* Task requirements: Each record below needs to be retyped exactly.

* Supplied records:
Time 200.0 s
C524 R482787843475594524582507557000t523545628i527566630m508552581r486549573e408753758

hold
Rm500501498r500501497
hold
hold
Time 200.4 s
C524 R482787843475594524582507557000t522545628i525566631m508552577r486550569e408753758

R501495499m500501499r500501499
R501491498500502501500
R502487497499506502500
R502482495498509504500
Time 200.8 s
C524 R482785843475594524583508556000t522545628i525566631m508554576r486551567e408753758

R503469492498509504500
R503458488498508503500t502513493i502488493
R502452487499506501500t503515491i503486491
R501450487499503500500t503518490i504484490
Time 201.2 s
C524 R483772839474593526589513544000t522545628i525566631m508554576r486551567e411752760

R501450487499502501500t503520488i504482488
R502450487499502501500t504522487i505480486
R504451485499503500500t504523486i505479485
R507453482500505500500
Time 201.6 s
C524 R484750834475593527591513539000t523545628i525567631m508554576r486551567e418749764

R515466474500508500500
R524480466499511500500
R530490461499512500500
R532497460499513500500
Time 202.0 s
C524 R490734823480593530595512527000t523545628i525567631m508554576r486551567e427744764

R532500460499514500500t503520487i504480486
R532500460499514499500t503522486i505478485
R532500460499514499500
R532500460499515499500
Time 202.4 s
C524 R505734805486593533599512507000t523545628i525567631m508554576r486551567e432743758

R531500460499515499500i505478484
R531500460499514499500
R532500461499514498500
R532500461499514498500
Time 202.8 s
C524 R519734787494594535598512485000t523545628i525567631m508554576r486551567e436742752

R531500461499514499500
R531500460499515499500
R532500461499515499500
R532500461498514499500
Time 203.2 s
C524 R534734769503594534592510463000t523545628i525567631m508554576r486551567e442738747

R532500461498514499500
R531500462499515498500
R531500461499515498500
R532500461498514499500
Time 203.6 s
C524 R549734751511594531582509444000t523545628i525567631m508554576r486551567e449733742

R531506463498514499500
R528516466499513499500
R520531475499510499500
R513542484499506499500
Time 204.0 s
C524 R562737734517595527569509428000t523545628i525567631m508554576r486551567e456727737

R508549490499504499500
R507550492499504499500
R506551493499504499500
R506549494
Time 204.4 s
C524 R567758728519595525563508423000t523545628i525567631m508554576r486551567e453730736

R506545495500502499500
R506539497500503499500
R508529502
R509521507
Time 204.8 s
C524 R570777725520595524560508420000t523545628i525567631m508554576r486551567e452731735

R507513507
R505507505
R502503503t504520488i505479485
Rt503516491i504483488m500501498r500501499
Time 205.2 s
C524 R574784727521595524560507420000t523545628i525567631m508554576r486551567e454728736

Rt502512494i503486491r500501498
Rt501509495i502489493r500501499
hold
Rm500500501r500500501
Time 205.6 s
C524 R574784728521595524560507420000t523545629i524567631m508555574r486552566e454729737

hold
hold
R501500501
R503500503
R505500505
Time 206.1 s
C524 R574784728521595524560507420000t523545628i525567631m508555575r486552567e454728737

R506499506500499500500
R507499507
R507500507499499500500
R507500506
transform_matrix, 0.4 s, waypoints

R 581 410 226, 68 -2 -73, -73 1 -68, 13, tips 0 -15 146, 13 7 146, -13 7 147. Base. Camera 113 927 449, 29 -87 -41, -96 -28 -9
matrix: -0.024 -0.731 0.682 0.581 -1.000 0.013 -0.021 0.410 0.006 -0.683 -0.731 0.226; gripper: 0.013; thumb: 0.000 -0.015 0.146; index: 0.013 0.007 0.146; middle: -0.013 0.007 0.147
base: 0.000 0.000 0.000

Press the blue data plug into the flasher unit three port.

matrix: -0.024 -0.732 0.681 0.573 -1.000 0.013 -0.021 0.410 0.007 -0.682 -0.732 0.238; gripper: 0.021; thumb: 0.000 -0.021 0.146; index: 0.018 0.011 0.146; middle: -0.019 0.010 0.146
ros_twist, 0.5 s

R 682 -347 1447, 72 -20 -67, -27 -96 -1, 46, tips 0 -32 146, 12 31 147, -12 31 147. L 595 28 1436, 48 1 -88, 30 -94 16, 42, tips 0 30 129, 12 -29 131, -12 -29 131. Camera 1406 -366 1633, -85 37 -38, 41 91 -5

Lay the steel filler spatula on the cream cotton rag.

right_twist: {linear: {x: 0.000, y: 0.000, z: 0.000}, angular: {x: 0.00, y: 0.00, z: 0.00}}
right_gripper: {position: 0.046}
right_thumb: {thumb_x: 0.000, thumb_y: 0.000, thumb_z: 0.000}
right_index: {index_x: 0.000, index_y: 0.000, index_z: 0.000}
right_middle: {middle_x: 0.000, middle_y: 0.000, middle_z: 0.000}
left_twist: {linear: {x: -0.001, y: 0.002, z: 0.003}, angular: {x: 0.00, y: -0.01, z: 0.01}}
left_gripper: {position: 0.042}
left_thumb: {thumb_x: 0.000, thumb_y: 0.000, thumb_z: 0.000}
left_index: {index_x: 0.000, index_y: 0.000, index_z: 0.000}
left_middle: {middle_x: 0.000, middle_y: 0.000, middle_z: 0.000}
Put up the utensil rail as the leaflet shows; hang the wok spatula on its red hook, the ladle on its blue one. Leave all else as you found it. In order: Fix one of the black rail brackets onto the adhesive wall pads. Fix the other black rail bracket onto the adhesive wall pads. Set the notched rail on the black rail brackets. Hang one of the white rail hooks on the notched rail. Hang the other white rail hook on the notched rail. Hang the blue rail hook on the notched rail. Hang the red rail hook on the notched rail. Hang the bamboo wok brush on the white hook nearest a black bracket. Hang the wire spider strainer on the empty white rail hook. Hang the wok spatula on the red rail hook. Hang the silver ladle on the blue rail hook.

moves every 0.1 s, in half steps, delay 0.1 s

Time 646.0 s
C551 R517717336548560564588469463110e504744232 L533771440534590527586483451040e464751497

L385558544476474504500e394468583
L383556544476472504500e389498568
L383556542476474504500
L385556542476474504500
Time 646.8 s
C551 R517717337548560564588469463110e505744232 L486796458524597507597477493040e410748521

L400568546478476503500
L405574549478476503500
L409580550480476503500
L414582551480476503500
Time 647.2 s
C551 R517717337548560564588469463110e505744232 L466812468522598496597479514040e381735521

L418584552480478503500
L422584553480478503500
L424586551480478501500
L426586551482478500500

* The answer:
Time 200.0 s
C524 R482787843475594524582507557000t523545628i527566630m508552581r486549573e408753758

hold
Rm500501498r500501497
hold
hold
Time 200.4 s
C524 R482787843475594524582507557000t522545628i525566631m508552577r486550569e408753758

R501495499m500501499r500501499
R501491498500502501500
R502487497499506502500
R502482495498509504500
Time 200.8 s
C524 R482785843475594524583508556000t522545628i525566631m508554576r486551567e408753758

R503469492498509504500
R503458488498508503500t502513493i502488493
R502452487499506501500t503515491i503486491
R501450487499503500500t503518490i504484490
Time 201.2 s
C524 R483772839474593526589513544000t522545628i525566631m508554576r486551567e411752760

R501450487499502501500t503520488i504482488
R502450487499502501500t504522487i505480486
R504451485499503500500t504523486i505479485
R507453482500505500500
Time 201.6 s
C524 R484750834475593527591513539000t523545628i525567631m508554576r486551567e418749764

R515466474500508500500
R524480466499511500500
R530490461499512500500
R532497460499513500500
Time 202.0 s
C524 R490734823480593530595512527000t523545628i525567631m508554576r486551567e427744764

R532500460499514500500t503520487i504480486
R532500460499514499500t503522486i505478485
R532500460499514499500
R532500460499515499500
Time 202.4 s
C524 R505734805486593533599512507000t523545628i525567631m508554576r486551567e432743758

R531500460499515499500i505478484
R531500460499514499500
R532500461499514498500
R532500461499514498500
Time 202.8 s
C524 R519734787494594535598512485000t523545628i525567631m508554576r486551567e436742752

R531500461499514499500
R531500460499515499500
R532500461499515499500
R532500461498514499500
Time 203.2 s
C524 R534734769503594534592510463000t523545628i525567631m508554576r486551567e442738747

R532500461498514499500
R531500462499515498500
R531500461499515498500
R532500461498514499500
Time 203.6 s
C524 R549734751511594531582509444000t523545628i525567631m508554576r486551567e449733742

R531506463498514499500
R528516466499513499500
R520531475499510499500
R513542484499506499500
Time 204.0 s
C524 R562737734517595527569509428000t523545628i525567631m508554576r486551567e456727737

R508549490499504499500
R507550492499504499500
R506551493499504499500
R506549494
Time 204.4 s
C524 R567758728519595525563508423000t523545628i525567631m508554576r486551567e453730736

R506545495500502499500
R506539497500503499500
R508529502
R509521507
Time 204.8 s
C524 R570777725520595524560508420000t523545628i525567631m508554576r486551567e452731735

R507513507
R505507505
R502503503t504520488i505479485
Rt503516491i504483488m500501498r500501499
Time 205.2 s
C524 R574784727521595524560507420000t523545628i525567631m508554576r486551567e454728736

Rt502512494i503486491r500501498
Rt501509495i502489493r500501499
hold
Rm500500501r500500501
Time 205.6 s
C524 R574784728521595524560507420000t523545629i524567631m508555574r486552566e454729737

hold
hold
R501500501
R503500503
R505500505
Time 206.1 s
C524 R574784728521595524560507420000t523545628i525567631m508555575r486552567e454728737

R506499506500499500500
R507499507
R507500507499499500500
R507500506
transform_matrix, 0.4 s, waypoints

R 581 410 226, 68 -2 -73, -73 1 -68, 13, tips 0 -15 146, 13 7 146, -13 7 147. Base. Camera 113 927 449, 29 -87 -41, -96 -28 -9
matrix: -0.024 -0.731 0.682 0.581 -1.000 0.013 -0.021 0.410 0.006 -0.683 -0.731 0.226; gripper: 0.013; thumb: 0.000 -0.015 0.146; index: 0.013 0.007 0.146; middle: -0.013 0.007 0.147
base: 0.000 0.000 0.000

Press the blue data plug into the flasher unit three port.

matrix: -0.024 -0.732 0.681 0.573 -1.000 0.013 -0.021 0.410 0.007 -0.682 -0.732 0.238; gripper: 0.021; thumb: 0.000 -0.021 0.146; index: 0.018 0.011 0.146; middle: -0.019 0.010 0.146
ros_twist, 0.5 s

R 682 -347 1447, 72 -20 -67, -27 -96 -1, 46, tips 0 -32 146, 12 31 147, -12 31 147. L 595 28 1436, 48 1 -88, 30 -94 16, 42, tips 0 30 129, 12 -29 131, -12 -29 131. Camera 1406 -366 1633, -85 37 -38, 41 91 -5

Lay the steel filler spatula on the cream cotton rag.

right_twist: {linear: {x: 0.000, y: 0.000, z: 0.000}, angular: {x: 0.00, y: 0.00, z: 0.00}}
right_gripper: {position: 0.046}
right_thumb: {thumb_x: 0.000, thumb_y: 0.000, thumb_z: 0.000}
right_index: {index_x: 0.000, index_y: 0.000, index_z: 0.000}
right_middle: {middle_x: 0.000, middle_y: 0.000, middle_z: 0.000}
left_twist: {linear: {x: -0.001, y: 0.002, z: 0.003}, angular: {x: 0.00, y: -0.01, z: 0.01}}
left_gripper: {position: 0.042}
left_thumb: {thumb_x: 0.000, thumb_y: 0.000, thumb_z: 0.000}
left_index: {index_x: 0.000, index_y: 0.000, index_z: 0.000}
left_middle: {middle_x: 0.000, middle_y: 0.000, middle_z: 0.000}
Put up the utensil rail as the leaflet shows; hang the wok spatula on its red hook, the ladle on its blue one. Leave all else as you found it. In order: Fix one of the black rail brackets onto the adhesive wall pads. Fix the other black rail bracket onto the adhesive wall pads. Set the notched rail on the black rail brackets. Hang one of the white rail hooks on the notched rail. Hang the other white rail hook on the notched rail. Hang the blue rail hook on the notched rail. Hang the red rail hook on the notched rail. Hang the bamboo wok brush on the white hook nearest a black bracket. Hang the wire spider strainer on the empty white rail hook. Hang the wok spatula on the red rail hook. Hang the silver ladle on the blue rail hook.

moves every 0.1 s, in half steps, delay 0.1 s

Time 646.0 s
C551 R517717336548560564588469463110e504744232 L533771440534590527586483451040e464751497

L385558544476474504500e394468583
L383556544476472504500e389498568
L383556542476474504500
L385556542476474504500
Time 646.8 s
C551 R517717337548560564588469463110e505744232 L486796458524597507597477493040e410748521

L400568546478476503500
L405574549478476503500
L409580550480476503500
L414582551480476503500
Time 647.2 s
C551 R517717337548560564588469463110e505744232 L466812468522598496597479514040e381735521

L418584552480478503500
L422584553480478503500
L424586551480478501500
L426586551482478500500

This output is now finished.